От отца к сыну. Как передать ребенку христианские ценности (Нембрини) - страница 20

Когда я подрос и стал возвращаться домой поздно из-за множества разных дел, он всегда встречал меня; ни разу в жизни отец не пошел спать, не дождавшись последнего из возвращающихся домой сыновей. Иногда я приходил домой в два или три часа ночи и, чтобы он не очень сердился, предлагал ему: «Пап, давай прочитаем вместе молитву перед сном», – на что он отвечал: «Иди спать, бестолочь, тебе завтра на работу ни свет ни заря; я сам прочитаю за тебя молитву», – и в четвертый или пятый раз читал одну и ту же молитву – на этот раз за меня, чтобы я мог пойти отдыхать.

Однажды я спросил его, уже прикованного к постели и совершенно потерявшего голос, о его самочувствии. Он ответил мне так же, как отвечал всю жизнь: «Грех жаловаться». В переводе на более высокий стиль эти слова звучали бы так: «Все по благодати Божией». Вот каким человеком был мой отец.

Такой же была и моя мама, которая умерла много лет назад, в 1985-м. Простая женщина из крестьянской семьи, она вырастила десятерых детей и, умирая, призналась: «Мне жаль уходить, ведь теперь, когда вы все уже подросли, я могла бы сделать что-то нужное».

Да, вы могли бы упрекнуть меня: «Это все истории из старых фильмов, сейчас такие уже не происходят, люди себя так не ведут», – и ваше замечание было бы вполне обоснованным. Но я рассказал вам о своих родителях, потому что именно от них я воспринял самый важный для воспитания критерий, и его важность подтвердилась временем. Этот критерий можно сформулировать так: воспитание – вопрос свидетельства. Проблема не в детях, не в подростках, не в молодежи; если они совершенно потеряны, это не их вина. То есть отчасти это и их вина, но основная ответственность лежит на нас.

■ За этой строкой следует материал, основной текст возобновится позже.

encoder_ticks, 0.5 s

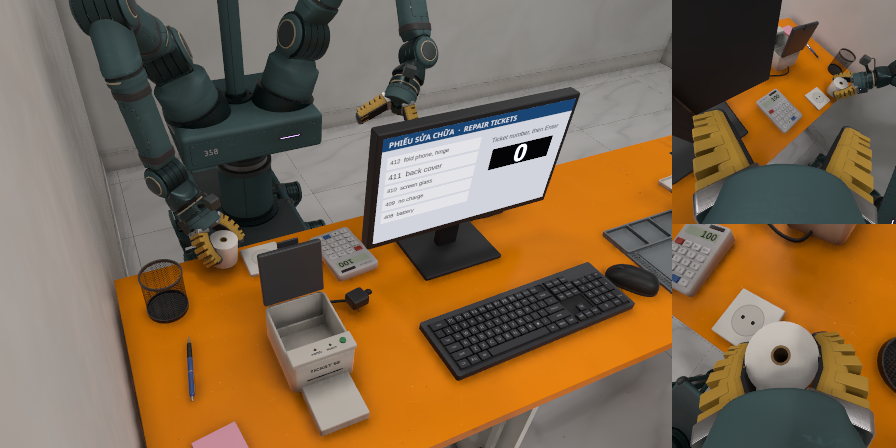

Главная проблема воспитания – становление не детей, но отцов; не учеников, но учителей.

Другими словами, дети появляются на свет такими же, какими появлялись сто или тысячу лет назад, с тем же сердцем, с тем же желанием, с тем же разумом, что и всегда, – в них всегда живет неугасимое желание истины, добра, красоты, то есть желание быть счастливыми.

Но каких отцов, каких учителей, каких свидетелей они видят перед собой?

Думаю, я совершенно отчетливо осознал это в тот день, когда однажды, сидя за работой дома, встретился со взглядом сына. Мой старший сын Стефано, которому тогда было четыре или пять, подошел к столу и стал молча смотреть на меня. Помню, когда я заглянул ему в глаза, меня поразило ощущение, что взгляд моего сына содержал в себе совершенно радикальный, неизбежный вопрос, ответа на который я не мог избежать. Глядя на меня, он словно просил: «Папа, докажи мне, что приходить в этот мир имело смысл».